That gender reveal parties are animated through virality suggests a need to look at digital rhetorics. Ridolfo and DeVoss advance “rhetorical velocity” as a means of theorizing rhetorical delivery coupled with an understanding of how texts work in mediated terrains. Rhetorical velocity can help us to make sense of the virality undergirding gender reveal parties. Rhetorical velocity draws the rhetorician’s attention to “the speed at which information composed to be recomposed travels” and thus focuses on the rhetor’s attention to “the working conditions of the third party and what type of text it would be useful (or not) to provide” (“Composing”). In short, rhetorical velocity gestures at intent—the rhetor’s intent in terms of crafting and delivering a text that can be “recomposed, redelivered, redistributed, etc., across physical and virtual networks and spaces” (“Composing”).
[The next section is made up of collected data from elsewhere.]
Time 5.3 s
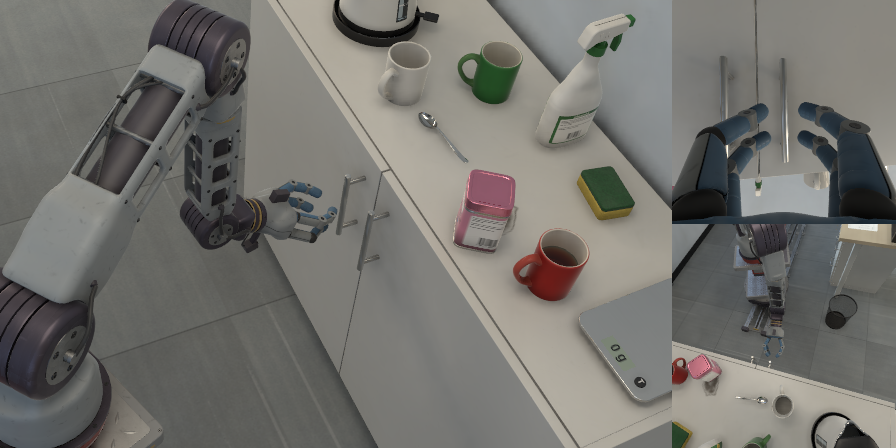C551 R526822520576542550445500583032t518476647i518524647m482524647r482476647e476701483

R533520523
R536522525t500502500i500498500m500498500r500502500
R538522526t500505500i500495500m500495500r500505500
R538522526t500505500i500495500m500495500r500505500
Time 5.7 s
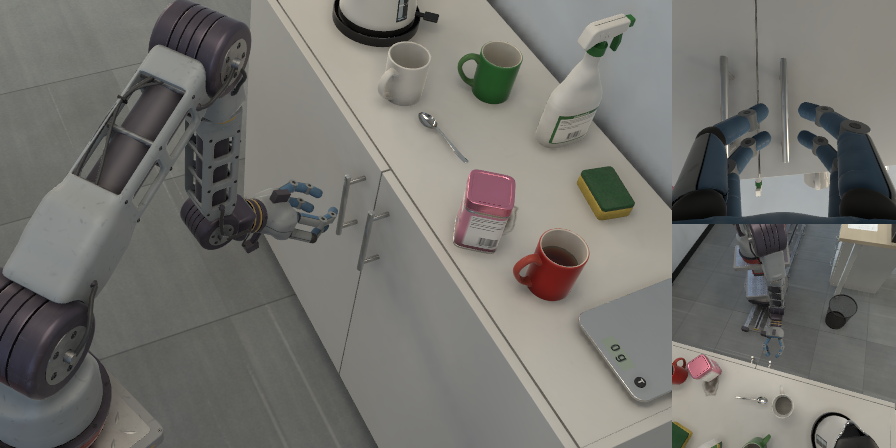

However, and as we have established, a performance approach to rhetoric is interested in effect over intent. In this regard, that which is remixed (in this case, gender reveal parties as cultural performance) diverges from that which is constructed in mediated terrains for mediated repurposing. Still, gender reveal parties are cultural performances that remix elements of that which came before.

Undergirding each of these remixed enactments, however, are repetitions of racist cisheterosexist ideology. As such, the rhetorical message stays the same (nonconsensually disclosing genitals and suturing a racialized cisheterosexist map of meaning on to a fetus) while the performative mechanism by which the message is delivered changes. Said differently, rhetorical velocity draws our attention to the unique rhetorical means by which a genital disclosure occurs through the performative use of the colors pink and blue. However, what is less addressed are the ideological strongholds that possibilize the traction for the cultural performance at all. That is, hegemonic ideologies—in this case, racist cisheterosexism—are what enable the velocity by which gender reveal parties gain rhetorical traction through a mundane compulsory want to re-perform and document a racialized cisheterosexist ritual of sex/gender interpellation. And, in turn, while the rhetor may not intend a gender reveal fail, a failure provokes virality as a result of its unwillingness to easily acquiesce to racist cisheterosexism as a presumably uneventful unfolding of sex/gender intelligibility.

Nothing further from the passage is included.